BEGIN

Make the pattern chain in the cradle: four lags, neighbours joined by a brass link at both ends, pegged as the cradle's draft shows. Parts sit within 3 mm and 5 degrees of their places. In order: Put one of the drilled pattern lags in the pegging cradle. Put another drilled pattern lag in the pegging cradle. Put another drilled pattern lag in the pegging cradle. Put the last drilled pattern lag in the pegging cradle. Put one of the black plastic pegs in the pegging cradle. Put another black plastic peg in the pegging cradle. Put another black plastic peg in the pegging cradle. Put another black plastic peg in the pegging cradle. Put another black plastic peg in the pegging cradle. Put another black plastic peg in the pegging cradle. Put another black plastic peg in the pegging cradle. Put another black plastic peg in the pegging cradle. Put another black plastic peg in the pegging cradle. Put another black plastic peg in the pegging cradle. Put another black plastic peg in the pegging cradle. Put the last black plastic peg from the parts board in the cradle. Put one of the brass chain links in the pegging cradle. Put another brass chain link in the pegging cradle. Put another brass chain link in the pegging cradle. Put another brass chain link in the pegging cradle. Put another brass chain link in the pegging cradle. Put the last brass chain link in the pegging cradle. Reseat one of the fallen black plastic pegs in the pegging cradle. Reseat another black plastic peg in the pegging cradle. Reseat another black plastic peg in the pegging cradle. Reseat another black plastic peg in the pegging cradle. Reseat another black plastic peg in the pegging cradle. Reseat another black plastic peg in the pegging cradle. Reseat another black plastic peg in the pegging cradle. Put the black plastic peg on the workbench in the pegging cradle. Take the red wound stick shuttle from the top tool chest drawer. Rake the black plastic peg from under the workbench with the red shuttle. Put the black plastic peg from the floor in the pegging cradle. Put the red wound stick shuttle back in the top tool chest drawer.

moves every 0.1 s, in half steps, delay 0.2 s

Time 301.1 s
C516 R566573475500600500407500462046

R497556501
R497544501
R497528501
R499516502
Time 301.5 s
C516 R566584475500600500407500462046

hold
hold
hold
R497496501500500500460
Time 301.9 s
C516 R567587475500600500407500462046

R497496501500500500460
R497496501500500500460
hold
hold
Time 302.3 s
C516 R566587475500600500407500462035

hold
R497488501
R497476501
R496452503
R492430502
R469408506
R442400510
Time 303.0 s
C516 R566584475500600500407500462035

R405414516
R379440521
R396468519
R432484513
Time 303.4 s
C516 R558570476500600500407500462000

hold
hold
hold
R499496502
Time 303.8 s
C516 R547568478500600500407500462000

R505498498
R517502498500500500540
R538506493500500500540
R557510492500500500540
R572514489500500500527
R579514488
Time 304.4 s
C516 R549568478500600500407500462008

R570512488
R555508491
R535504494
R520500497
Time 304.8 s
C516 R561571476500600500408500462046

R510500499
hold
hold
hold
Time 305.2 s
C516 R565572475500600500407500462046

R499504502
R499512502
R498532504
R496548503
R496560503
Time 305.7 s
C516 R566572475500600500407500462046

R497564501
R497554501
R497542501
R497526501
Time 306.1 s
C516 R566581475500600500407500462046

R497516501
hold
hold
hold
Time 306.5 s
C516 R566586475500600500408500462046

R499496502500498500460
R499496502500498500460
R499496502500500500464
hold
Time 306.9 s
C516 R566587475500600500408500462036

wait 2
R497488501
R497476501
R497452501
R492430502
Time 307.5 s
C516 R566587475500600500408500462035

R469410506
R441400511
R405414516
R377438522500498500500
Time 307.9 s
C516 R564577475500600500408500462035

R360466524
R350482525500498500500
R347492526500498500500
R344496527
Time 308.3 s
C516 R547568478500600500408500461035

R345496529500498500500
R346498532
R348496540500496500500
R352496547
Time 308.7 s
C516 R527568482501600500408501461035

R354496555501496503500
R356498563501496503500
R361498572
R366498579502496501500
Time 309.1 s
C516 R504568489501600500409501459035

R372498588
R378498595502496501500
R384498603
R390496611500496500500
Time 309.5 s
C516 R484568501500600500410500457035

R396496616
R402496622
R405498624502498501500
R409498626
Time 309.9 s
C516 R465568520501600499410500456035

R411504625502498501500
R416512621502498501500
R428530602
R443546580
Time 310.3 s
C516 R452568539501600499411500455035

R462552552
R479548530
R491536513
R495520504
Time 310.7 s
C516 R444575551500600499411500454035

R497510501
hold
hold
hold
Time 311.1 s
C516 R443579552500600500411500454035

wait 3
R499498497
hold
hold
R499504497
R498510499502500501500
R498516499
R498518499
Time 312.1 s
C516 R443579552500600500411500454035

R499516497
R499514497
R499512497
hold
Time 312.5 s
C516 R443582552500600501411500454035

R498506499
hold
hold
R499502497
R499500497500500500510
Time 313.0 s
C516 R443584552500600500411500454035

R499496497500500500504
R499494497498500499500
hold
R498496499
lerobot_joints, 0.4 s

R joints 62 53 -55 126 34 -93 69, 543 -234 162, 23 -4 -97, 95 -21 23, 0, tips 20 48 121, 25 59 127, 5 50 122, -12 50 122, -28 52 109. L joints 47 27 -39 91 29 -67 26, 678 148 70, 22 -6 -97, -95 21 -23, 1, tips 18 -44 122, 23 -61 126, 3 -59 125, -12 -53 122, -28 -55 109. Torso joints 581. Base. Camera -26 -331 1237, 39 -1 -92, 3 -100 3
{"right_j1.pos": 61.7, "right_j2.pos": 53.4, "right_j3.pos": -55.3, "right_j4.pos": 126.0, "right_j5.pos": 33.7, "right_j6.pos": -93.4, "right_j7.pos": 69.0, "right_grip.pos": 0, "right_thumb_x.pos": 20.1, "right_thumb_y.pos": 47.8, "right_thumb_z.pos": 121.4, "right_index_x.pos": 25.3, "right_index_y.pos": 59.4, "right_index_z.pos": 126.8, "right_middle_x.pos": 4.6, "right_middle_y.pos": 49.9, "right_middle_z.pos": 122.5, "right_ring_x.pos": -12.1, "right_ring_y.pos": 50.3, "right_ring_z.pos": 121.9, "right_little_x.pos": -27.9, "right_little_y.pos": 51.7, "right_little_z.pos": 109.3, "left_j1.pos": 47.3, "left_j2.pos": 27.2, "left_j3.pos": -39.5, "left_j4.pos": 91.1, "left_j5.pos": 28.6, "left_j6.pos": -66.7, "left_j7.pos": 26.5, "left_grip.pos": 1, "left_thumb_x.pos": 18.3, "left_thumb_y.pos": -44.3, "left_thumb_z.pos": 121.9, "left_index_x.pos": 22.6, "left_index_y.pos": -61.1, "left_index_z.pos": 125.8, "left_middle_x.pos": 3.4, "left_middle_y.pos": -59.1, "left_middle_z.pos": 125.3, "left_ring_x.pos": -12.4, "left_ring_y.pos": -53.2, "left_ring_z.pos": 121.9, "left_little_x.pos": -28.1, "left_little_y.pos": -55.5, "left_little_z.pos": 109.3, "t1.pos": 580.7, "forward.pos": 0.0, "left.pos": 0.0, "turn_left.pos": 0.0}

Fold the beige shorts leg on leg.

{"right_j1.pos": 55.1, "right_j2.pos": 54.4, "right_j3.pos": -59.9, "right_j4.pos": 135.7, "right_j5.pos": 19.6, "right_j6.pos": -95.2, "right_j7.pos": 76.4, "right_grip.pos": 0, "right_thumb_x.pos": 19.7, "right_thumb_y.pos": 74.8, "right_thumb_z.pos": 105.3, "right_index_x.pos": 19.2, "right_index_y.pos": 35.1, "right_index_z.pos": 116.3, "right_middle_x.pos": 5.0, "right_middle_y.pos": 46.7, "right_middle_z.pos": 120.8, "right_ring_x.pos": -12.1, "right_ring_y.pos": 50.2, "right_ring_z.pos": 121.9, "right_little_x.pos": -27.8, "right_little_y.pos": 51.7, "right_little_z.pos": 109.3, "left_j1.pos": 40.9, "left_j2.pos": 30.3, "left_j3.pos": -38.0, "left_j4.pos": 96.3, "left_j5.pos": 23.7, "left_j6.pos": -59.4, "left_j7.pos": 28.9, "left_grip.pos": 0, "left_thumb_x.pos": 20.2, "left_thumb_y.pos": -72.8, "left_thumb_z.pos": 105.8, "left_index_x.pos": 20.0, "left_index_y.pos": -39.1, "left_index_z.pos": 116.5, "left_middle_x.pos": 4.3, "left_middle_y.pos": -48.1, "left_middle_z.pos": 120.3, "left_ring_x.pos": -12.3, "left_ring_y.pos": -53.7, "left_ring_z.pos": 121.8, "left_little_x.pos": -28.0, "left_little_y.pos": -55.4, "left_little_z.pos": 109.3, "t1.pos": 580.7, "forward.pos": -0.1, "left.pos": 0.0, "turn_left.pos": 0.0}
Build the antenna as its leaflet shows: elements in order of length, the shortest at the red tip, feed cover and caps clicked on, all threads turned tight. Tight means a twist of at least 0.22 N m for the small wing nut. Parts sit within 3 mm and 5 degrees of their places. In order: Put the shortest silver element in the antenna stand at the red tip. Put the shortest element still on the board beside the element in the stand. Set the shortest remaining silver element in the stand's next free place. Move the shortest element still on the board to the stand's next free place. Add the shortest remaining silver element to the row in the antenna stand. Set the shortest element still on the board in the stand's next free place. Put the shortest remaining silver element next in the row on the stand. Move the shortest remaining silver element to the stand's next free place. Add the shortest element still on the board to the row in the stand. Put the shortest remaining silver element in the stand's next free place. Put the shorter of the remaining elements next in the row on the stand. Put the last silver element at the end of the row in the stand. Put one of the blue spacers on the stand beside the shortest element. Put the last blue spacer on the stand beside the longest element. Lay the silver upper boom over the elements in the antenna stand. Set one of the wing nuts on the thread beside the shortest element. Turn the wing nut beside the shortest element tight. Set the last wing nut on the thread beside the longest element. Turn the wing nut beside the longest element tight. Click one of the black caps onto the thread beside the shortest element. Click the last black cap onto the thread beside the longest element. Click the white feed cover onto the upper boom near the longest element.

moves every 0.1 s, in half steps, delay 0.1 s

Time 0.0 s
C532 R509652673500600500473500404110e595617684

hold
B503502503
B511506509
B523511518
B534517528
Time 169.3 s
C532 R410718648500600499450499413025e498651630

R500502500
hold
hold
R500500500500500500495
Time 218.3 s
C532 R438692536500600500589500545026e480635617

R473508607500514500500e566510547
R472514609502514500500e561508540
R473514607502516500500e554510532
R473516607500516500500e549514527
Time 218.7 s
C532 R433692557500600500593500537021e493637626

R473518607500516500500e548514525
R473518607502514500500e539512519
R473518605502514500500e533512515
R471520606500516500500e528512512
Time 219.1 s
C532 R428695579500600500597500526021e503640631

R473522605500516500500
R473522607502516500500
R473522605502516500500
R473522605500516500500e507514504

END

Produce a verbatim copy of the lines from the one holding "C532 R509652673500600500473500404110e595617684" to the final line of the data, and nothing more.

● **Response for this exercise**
C532 R509652673500600500473500404110e595617684

hold
B503502503
B511506509
B523511518
B534517528
Time 169.3 s
C532 R410718648500600499450499413025e498651630

R500502500
hold
hold
R500500500500500500495
Time 218.3 s
C532 R438692536500600500589500545026e480635617

R473508607500514500500e566510547
R472514609502514500500e561508540
R473514607502516500500e554510532
R473516607500516500500e549514527
Time 218.7 s
C532 R433692557500600500593500537021e493637626

R473518607500516500500e548514525
R473518607502514500500e539512519
R473518605502514500500e533512515
R471520606500516500500e528512512
Time 219.1 s
C532 R428695579500600500597500526021e503640631

R473522605500516500500
R473522607502516500500
R473522605502516500500
R473522605500516500500e507514504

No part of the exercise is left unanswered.